仙霞派的四名女子无意间卷到这个涡旋里来,都有些不知所措。林佩蓉向那身材丰腴的女子说道:“大师姐,我们要不要留下来听他说完?”
那大师姐名叫邓佩如。邓佩如心中寻思:“此情此景,也真有些尴尬。这姓赵的要说的事,与我们没有什么关系,听也白听。但要是就这样走了,难免遭人怀疑。”道:“不妨听听他说什么?”
仙霞派以邓佩如为首,其他三位仙霞派女子听了这话,都决定留下。
这时,只有凤鸣秋还没有表态。赵金发为人心细,没听到凤鸣秋表态,他就放心不下,当真一个也不敢遗漏。他又向凤鸣秋努了努嘴。低声说道:“还差这位老前辈。”
众人的眼光都不约而同的瞧向凤鸣秋。却听凤鸣秋道:“二十年前,老夫就已退出江湖,不再过问江湖世事。如今我不过是只闲云野鹤,天下唯美酒与睡觉才是头等大事。”
只见凤鸣秋连打了七八个哈欠。抱起酒坛,喝了几口,倒在一张长凳上。过得片刻,就听他呼呼入睡。赵金发以为十分重大的事,在凤鸣秋眼里,却无足轻重,不如睡觉意义重大。他这么倒头一睡之后,自是表示对赵金发将要说出的话,那是不屑一听的了。
萧爻心道:“凤前辈真是高人。”问道:“你能放心说了吧?”
赵金发心想:“凤鸣秋故作高深,倒很会摆样子。不过他既然已睡下了,该不会再为难我了。”这时,只有两名锦衣卫武士还留在当地,那二人是留下来保护赵金发的。有架打架,没架打时,就依赵金发的吩咐办事。
赵金发吩咐那二人搬过一张长桌和几条凳子,萧爻与公孙翼坐在一条长凳上,仙霞派的四名女子坐在一条长凳上。坐定之后,又搬来一大壶热茶,赵金发吩咐那两名锦衣卫武士倒茶。赵金发向众人说道:“各位请自便!”说完,自己喝了一大口,萧爻等人也都喝了些茶水。

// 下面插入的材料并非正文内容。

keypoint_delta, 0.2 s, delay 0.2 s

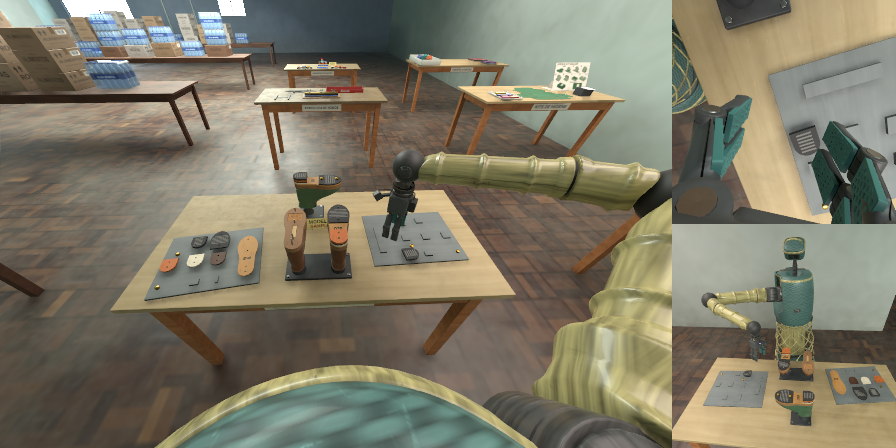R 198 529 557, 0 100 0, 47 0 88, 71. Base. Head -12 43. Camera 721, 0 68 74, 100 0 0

赵金发咂了砸嘴。道:“各位大侠行走江湖,多结识到江湖中的好汉。敢问各位对朝中大事是否留意过?”
萧爻心道:“朝中大事,可没留心过。我问他为何将我们当作乱党,他扯朝庭做什么?”略一想,顿时明白:“嗯,他所说的乱党是跟朝庭作对的,所以要先说朝庭大事。”萧爻一时默然,公孙翼与仙霞派的四名女子也都没开口。